Pärna Katri, Nolte Ilja M, Snieder Harold, Fischer Krista, Marnetto Davide, Pagani Luca
Institute of Genomics, University of Tartu, Tartu, Estonia.
Department of Epidemiology, University of Groningen, Groningen, Netherlands.
Front Genet. 2022 Jul 18;13:899523. doi: 10.3389/fgene.2022.899523. eCollection 2022.

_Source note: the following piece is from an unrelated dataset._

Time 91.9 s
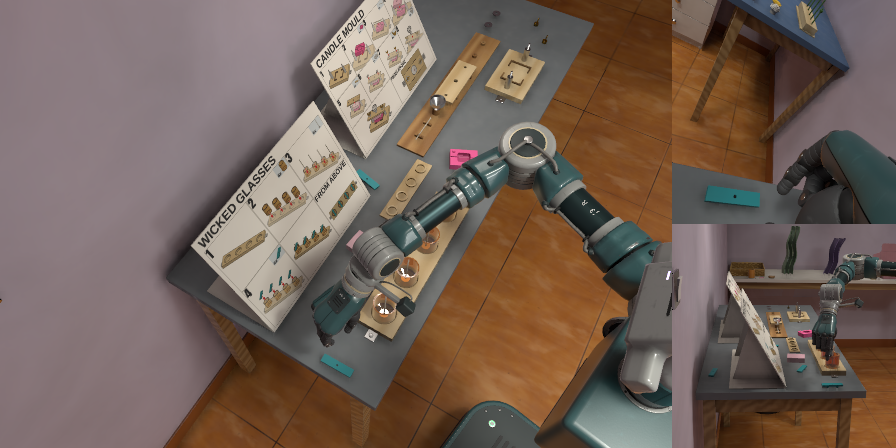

One important confounder in genome-wide association studies (GWASs) is population genetic structure, which may generate spurious associations if not properly accounted for. This may ultimately result in a biased polygenic risk score (PRS) prediction, especially when applied to another population. To explore this matter, we focused on principal component analysis (PCA) and asked whether a population genetics informed strategy focused on PCs derived from an external reference population helps in mitigating this PRS transferability issue. Throughout the study, we used two complex model traits, height and body mass index, and samples from UK and Estonian Biobanks. We aimed to investigate 1) whether using a reference population (1000G) for computation of the PCs adjusted for in the discovery cohort improves the resulting PRS performance in a target set from another population and 2) whether adjusting the validation model for PCs is required at all. Our results showed that any other set of PCs performed worse than the one computed on samples from the same population as the discovery dataset. Furthermore, we show that PC correction in GWAS cannot prevent residual population structure information in the PRS, also for non-structured traits. Therefore, we confirm the utility of PC correction in the validation model when the investigated trait shows an actual correlation with population genetic structure, to account for the residual confounding effect when evaluating the predictive value of PRS.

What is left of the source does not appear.